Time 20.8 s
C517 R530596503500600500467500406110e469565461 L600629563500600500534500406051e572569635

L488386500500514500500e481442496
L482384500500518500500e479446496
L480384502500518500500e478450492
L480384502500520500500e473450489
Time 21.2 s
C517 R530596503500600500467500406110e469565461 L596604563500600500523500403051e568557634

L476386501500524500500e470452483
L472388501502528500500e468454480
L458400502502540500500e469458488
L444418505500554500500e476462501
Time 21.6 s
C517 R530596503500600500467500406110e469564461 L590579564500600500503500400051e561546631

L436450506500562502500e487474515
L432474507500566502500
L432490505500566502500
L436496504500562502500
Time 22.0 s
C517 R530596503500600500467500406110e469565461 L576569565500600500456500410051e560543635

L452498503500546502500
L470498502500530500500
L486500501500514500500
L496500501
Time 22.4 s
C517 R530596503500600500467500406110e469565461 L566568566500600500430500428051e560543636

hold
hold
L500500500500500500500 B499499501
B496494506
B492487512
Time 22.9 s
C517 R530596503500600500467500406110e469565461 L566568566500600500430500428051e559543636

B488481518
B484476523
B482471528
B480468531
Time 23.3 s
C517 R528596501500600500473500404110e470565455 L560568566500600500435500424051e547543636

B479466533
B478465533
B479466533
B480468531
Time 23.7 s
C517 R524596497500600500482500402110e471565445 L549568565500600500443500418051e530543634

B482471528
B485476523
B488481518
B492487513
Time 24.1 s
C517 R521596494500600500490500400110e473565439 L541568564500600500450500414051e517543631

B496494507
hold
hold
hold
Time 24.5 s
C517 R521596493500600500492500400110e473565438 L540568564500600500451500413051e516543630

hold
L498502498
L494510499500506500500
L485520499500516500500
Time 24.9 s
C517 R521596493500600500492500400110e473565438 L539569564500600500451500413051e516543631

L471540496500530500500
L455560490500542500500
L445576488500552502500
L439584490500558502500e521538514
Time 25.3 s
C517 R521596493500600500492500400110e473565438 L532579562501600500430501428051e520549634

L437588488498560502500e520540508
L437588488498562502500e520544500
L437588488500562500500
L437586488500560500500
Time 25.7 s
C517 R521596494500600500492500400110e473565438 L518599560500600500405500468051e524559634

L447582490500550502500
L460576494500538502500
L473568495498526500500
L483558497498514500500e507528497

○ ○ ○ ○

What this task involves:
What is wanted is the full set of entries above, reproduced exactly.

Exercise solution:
Time 20.8 s
C517 R530596503500600500467500406110e469565461 L600629563500600500534500406051e572569635

L488386500500514500500e481442496
L482384500500518500500e479446496
L480384502500518500500e478450492
L480384502500520500500e473450489
Time 21.2 s
C517 R530596503500600500467500406110e469565461 L596604563500600500523500403051e568557634

L476386501500524500500e470452483
L472388501502528500500e468454480
L458400502502540500500e469458488
L444418505500554500500e476462501
Time 21.6 s
C517 R530596503500600500467500406110e469564461 L590579564500600500503500400051e561546631

L436450506500562502500e487474515
L432474507500566502500
L432490505500566502500
L436496504500562502500
Time 22.0 s
C517 R530596503500600500467500406110e469565461 L576569565500600500456500410051e560543635

L452498503500546502500
L470498502500530500500
L486500501500514500500
L496500501
Time 22.4 s
C517 R530596503500600500467500406110e469565461 L566568566500600500430500428051e560543636

hold
hold
L500500500500500500500 B499499501
B496494506
B492487512
Time 22.9 s
C517 R530596503500600500467500406110e469565461 L566568566500600500430500428051e559543636

B488481518
B484476523
B482471528
B480468531
Time 23.3 s
C517 R528596501500600500473500404110e470565455 L560568566500600500435500424051e547543636

B479466533
B478465533
B479466533
B480468531
Time 23.7 s
C517 R524596497500600500482500402110e471565445 L549568565500600500443500418051e530543634

B482471528
B485476523
B488481518
B492487513
Time 24.1 s
C517 R521596494500600500490500400110e473565439 L541568564500600500450500414051e517543631

B496494507
hold
hold
hold
Time 24.5 s
C517 R521596493500600500492500400110e473565438 L540568564500600500451500413051e516543630

hold
L498502498
L494510499500506500500
L485520499500516500500
Time 24.9 s
C517 R521596493500600500492500400110e473565438 L539569564500600500451500413051e516543631

L471540496500530500500
L455560490500542500500
L445576488500552502500
L439584490500558502500e521538514
Time 25.3 s
C517 R521596493500600500492500400110e473565438 L532579562501600500430501428051e520549634

L437588488498560502500e520540508
L437588488498562502500e520544500
L437588488500562500500
L437586488500560500500
Time 25.7 s
C517 R521596494500600500492500400110e473565438 L518599560500600500405500468051e524559634

L447582490500550502500
L460576494500538502500
L473568495498526500500
L483558497498514500500e507528497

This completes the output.